A Stone Carver’s Daughter Tells Of Mount Rushmore
Filed by KOSU News in US News.
October 28, 2011
On Halloween 70 years ago, an iconic American monument was completed — Mount Rushmore. It took 14 years of blasting and chiseling granite to finish the work. And chief stone carver Luigi Del Bianco, an Italian immigrant, was there for most of them. Del Bianco was responsible for many of the finer details in Lincoln’s face.
Del Bianco’s daughter Gloria and her nephew, Lou, recently sat down at StoryCorps to share their memories of him and the work he did. The Mount Rushmore project began in 1927, when Del Bianco was 35. And it ended 14 years later.
“I remember when he got older, he had dust in the lungs from carving, and he would have to go to the hospital,” says Gloria, 65. “And they’d have to put my father on the stretcher because he couldn’t breathe. And as he’s trying to leave, he’d stop them.”
“Just a minute,” Gloria recalls her father saying. “Just a minute!”
Luigi wanted his slippers — and he wouldn’t leave the house without them.
Gloria says her father was also determined to decide just how long he would be staying in the hospital:
My brother Vincent would go to pick him up, and the lady at the hospital would say, “Mr. Del Bianco’s not here, he left.” My brother would say, “What do you mean he left?

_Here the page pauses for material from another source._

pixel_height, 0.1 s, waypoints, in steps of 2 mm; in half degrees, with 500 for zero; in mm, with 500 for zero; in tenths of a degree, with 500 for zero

He wasn’t discharged.” “Oh, well that doesn’t matter, your father, when he’s ready to leave, he just got up and left,” that was it.
Luigi Del Bianco died of accelerated silicosis, which occurs after prolonged periods of inhaling silica dust. Although the members of the Rushmore crew were issued masks to protect themselves from the dust, many of the carvers found them too hot to wear, so they simply went without.
“They did an autopsy on my father, and they looked at his lungs,” Gloria says. “And the doctors were amazed that he lived as long as he lived, because the dust in his lungs was like a rock.”
By the time Lou got to know his grandfather and namesake, Luigi was becoming increasingly frail — at least in the physical sense.
“I remember him almost leaning on me, as a little kid, for support, he was so —he was so tired,” Lou says. “And then he would always say the same thing, and I remember it like it was yesterday. He would say, ‘I am Luigi, you are Luigi.’ So there was just this unmistakable bond.”
And as Lou got older, he learned more about his grandfather’s place in history.
“I just remember in second grade, my mother — she’s the one that said, ‘Oh, Grandpa carved Lincoln’s eyes,’ ” Lou says.
In 1966, Luigi gave an interview in which he discussed how difficult it was to work on the monument.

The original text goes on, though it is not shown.